Candid’s brain

Finally, I managed to write an If-Modified-Since handling that also works with Firefox.

The scenario I had to deal with looks like the following: there is a web site whose content can be changed by a few users. Those users can log in to the page to edit it. The fact whether they are logged in or not is saved in a cookie (using PHP sessions), you cannot determine from a URL if a user is logged in or not. Without the possibility to log in, the handling of If-Modified-Since headers is easy: you send a Last-Modified header (in my case, the modification time is easy to find out) and if this time is greater or equal to an existing If-Modified-Since header, you send the 304 Not Modified status without any content. To comply with the standard, we want to handle If-Unmodified-Since headers as well. For those, the same rules apply, if the modifiction time is greater or equal to an existing If-Unmodified-Since header, the 412 Precondition Failed status is sent.

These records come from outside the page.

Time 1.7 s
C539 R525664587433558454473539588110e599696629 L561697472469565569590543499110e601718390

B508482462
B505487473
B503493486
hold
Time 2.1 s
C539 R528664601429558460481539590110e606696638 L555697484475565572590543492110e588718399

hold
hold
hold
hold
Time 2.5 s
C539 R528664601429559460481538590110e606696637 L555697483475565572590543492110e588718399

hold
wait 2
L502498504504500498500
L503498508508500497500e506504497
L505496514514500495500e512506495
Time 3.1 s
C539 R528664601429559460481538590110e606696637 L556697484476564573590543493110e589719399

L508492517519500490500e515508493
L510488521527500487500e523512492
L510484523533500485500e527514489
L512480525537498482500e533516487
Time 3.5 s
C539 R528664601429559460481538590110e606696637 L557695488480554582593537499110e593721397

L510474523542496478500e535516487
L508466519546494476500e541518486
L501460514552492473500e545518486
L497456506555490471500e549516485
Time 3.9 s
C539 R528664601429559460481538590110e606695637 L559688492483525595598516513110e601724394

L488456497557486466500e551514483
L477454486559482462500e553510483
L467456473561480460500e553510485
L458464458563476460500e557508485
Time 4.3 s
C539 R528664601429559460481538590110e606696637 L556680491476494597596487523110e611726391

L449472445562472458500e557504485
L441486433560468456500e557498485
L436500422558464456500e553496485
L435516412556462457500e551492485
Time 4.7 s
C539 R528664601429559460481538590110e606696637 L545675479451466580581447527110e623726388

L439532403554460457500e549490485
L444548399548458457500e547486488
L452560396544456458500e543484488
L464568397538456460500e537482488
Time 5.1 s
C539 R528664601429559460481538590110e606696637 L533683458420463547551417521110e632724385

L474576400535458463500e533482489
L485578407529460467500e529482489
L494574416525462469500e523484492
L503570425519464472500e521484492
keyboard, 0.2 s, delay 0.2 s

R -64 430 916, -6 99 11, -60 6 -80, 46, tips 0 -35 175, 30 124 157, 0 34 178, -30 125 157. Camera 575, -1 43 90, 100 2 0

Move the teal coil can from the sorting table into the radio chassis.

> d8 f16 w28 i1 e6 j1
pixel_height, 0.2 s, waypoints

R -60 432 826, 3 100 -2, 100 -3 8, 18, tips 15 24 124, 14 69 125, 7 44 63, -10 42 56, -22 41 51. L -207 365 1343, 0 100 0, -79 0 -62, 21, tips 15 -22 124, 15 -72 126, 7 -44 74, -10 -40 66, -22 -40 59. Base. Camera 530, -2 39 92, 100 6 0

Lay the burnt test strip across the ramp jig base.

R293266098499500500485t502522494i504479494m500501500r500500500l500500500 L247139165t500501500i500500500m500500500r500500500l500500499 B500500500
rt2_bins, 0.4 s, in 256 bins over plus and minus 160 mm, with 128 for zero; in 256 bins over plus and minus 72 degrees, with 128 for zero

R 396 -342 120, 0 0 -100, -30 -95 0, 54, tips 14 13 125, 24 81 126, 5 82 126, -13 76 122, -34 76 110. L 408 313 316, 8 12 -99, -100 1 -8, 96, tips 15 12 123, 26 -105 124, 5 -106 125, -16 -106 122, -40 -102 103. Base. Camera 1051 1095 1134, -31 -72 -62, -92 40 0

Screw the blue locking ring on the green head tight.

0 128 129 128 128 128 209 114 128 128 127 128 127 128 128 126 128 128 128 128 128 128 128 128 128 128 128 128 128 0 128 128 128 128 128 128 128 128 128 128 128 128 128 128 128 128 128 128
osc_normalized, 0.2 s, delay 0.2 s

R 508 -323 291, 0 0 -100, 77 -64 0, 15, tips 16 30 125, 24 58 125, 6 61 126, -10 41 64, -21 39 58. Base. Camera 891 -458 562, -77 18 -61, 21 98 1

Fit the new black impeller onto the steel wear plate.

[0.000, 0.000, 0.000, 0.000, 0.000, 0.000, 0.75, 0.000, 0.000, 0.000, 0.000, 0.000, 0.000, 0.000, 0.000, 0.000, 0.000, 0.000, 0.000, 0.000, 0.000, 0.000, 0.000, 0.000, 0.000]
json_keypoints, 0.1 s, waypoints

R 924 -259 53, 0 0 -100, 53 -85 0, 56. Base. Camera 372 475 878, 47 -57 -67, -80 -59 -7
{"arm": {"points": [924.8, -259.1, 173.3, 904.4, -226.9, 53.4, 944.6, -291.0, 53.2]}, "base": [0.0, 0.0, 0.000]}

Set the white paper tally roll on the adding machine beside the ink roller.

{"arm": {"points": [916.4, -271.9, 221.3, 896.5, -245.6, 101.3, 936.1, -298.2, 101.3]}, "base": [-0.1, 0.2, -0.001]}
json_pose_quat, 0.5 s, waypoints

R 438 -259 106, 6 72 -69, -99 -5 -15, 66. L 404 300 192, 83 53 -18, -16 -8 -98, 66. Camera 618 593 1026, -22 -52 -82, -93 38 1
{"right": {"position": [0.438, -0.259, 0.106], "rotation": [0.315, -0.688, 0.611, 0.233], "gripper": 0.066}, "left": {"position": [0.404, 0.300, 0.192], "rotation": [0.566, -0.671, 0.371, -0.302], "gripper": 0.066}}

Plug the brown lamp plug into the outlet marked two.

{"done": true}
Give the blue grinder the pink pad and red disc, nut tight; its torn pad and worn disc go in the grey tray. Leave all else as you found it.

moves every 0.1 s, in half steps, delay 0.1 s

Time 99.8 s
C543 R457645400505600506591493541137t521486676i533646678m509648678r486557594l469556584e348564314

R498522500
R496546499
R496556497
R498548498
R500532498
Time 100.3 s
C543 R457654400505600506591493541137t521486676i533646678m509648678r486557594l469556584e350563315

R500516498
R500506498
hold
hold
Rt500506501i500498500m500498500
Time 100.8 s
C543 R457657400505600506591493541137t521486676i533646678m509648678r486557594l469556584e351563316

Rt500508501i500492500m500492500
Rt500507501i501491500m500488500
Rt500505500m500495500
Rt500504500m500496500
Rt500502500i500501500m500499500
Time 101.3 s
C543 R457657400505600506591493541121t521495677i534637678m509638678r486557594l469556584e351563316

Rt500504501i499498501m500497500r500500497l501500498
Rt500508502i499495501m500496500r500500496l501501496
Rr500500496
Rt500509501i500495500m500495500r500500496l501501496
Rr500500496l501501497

Things look a bit more complicated when you want to implement the login mechanism that I have described above. One problem, of course, is that the page itself has not been modified when the user logs in, so the browser will use the version from the cache and the user will not see that he is logged in, so he cannot edit the page. This one is fixed by sending the current time as Last-Modified as long as the user is logged in. So the browser has to reload the page every time.

The second problem you will face is that Firefox usually uses the version from the cache without checking if it has changed, even when you send Cache-Control: must-revalidate. (By the way, I also send Pragma: must-revalidate to overwrite any rubbish that PHP sends during session_start().) This is easily fixed by sending Expires: 0. Now Firefox reloads the page every time and only uses the version from the cache if it receives a 304.

Let’s assume that the user does not change anything and logs out. Now, it seems to him that he is still logged in because the brower sends the last Last-Modified time it received as If-Modified-Since. The page has not been modified since then, so the version from the cache, where the user is logged in, will be used. At first, I tried to change this behaviour by sending a Cache-control: no-cache header. You have to pay attention with this, as this only tells the browser not to load a cached page, but it still saves it (at least Firefox, I don’t know if this is the correct behaviour). So the next time the browser requests the page, it will send a If-Modified-Since header with this newer cached page. To avoid this, also send the no-store Cache-Control header. (I send Cache-Control: no-cache,no-store as well as Pragma: no-cache,no-store.)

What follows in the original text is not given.